Grand Cayman KY1-1104

Cayman Islands

 

4 September 2020

 

Dear Sirs

 

Pingtan Marine Enterprise Ltd. – S-3 Opinion

 

We have acted as counsel as to Cayman Islands law to Pingtan Marine Enterprise Ltd., an exempted company incorporated in the Cayman Islands with limited liability (the “Company”), in connection with the filing with the Securities and Exchange Commission under the Securities Act of 1933, as amended, of the Company’s registration statement on Form S-3 dated 4 September 2020 (the “Registration Statement”) relating to securities to be issued and sold by the Company from time to time. Such securities include:-

 

(a)ordinary shares of the Company of par value US$0.001 per share (the “Ordinary Shares”);

 

(b)preferred shares of the Company of par value US$0.001 per share (the “Preferred Shares”);

 

(c)debt securities, including senior debt securities, subordinated debt securities, senior convertible debt securities and subordinated convertible debt securities and of the Company (collectively the “Debt Securities”), each series of Debt Securities to be issued under indentures to be entered into by the Company and the trustee for such Debt Securities (the “Indentures”);

 

(d)warrants to subscribe for Ordinary Shares, Preferred Shares and Debt Securities (or any combination thereof) in the Company (the “Warrants”) to be issued under warrant agreements to be entered into between the Company and the warrant agent for such Warrants thereunder (the “Warrant Agreements”).

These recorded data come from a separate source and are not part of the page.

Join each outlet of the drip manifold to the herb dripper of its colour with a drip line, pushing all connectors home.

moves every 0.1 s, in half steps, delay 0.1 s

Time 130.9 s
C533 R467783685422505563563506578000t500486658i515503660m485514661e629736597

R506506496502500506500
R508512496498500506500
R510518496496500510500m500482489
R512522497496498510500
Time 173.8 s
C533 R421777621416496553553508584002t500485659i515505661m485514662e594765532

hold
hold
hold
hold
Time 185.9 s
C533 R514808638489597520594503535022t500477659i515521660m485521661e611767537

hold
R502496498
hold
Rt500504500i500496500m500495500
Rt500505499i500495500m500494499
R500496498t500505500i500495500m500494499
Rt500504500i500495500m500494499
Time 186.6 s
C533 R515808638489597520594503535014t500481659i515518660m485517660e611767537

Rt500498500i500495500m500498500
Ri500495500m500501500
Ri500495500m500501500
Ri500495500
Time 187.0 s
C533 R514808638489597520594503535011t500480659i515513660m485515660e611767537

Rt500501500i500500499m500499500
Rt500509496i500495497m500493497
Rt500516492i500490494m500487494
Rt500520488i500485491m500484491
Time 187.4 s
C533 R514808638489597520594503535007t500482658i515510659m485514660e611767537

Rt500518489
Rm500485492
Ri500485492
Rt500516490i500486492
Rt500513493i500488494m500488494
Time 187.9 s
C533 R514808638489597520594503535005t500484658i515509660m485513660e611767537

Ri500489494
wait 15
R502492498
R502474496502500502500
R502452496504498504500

The Ordinary Shares, the Preferred Shares, the Debt Securities and the Warrants are referred to as the “Securities”; and

 

(e)units each consisting of one or more of the Securities in any combination (the “Units”) to be issued under unit agreements to be entered into between the Company and a unit agent for such Units (the “Unit Agreements”).

 

1Documents Reviewed

 

We have reviewed originals, copies, drafts or conformed copies of the following documents:

 

1.1The certificate of incorporation of the Company dated 18 January 2010 and the certificate of incorporation on change of name dated 26 February 2013.

 

1.2The Amended and Restated Memorandum and Articles of Association of the Company as adopted pursuant to a special resolution of the Company dated 25 February 2013 (the “Memorandum and Articles”).

 

 

 

1.3The corporate records of the Company maintained at its registered office in the Cayman Islands.

 

1.4A certificate of good standing with respect to the Company issued by the Registrar of Companies dated 10 August 2020 (the “Certificate of Good Standing”).

 

1.5The Registration Statement.

 

2Assumptions

 

The following opinions are given only as to, and based on, circumstances and matters of fact existing and known to us on the date of this opinion letter. These opinions only relate to the laws of the Cayman Islands which are in force on the date of this opinion letter. In giving the following opinions, we have relied (without further verification) upon the completeness and accuracy of the Certificate of Good Standing. We have also relied upon the following assumptions, which we have not independently verified:

 

2.1The Indentures and the Debt Securities, the Warrant Agreements and the Warrants, the Unit Agreements and the Units have been, or will be, authorised and duly executed and unconditionally delivered by or on behalf of all relevant parties in accordance with all relevant laws.

 

2.2The Indentures and the Debt Securities, the Warrant Agreements and the Warrants, the Unit Agreements and the Units are, or will be, legal, valid, binding and enforceable against all relevant parties in accordance with their terms under the laws of the State of New York and all other relevant laws.

 

2.3Copies of documents, conformed copies or drafts of documents provided to us are true and complete copies of, or in the final forms of, the originals, and translations of documents provided to us are complete and accurate.

 

2.4The choice of the laws of the State of New York as the governing law of the Indentures and the Debt Securities, the Warrants and the Warrant Agreements and the Units and the Unit Agreements has, or will have, been made in good faith and would be regarded as a valid and binding selection which will be upheld by the courts of the State of New York and any other relevant jurisdiction (other than the Cayman Islands) as a matter of the laws of the State of New York and all other relevant laws (other than the laws of the Cayman Islands).

 

2.5All signatures, initials and seals are genuine.

 

2.6The Company will receive money or money’s worth in consideration for the issue of the Ordinary Shares and the Preferred Shares, and none of the Ordinary Shares or the Preferred Shares will be issued for less than their par value.

 

2.7There will be sufficient Ordinary Shares and Preferred Shares authorised for issue under the Company’s Memorandum and Articles.

 

2.8The capacity, power, authority and legal right of all parties under all relevant laws and regulations (other than, with respect to the Company, the laws of the Cayman Islands) to enter into, execute, unconditionally deliver and perform their respective obligations under the Indentures and the Debt Securities, the Warrants and the Warrant Agreements and the Units and the Unit Agreements.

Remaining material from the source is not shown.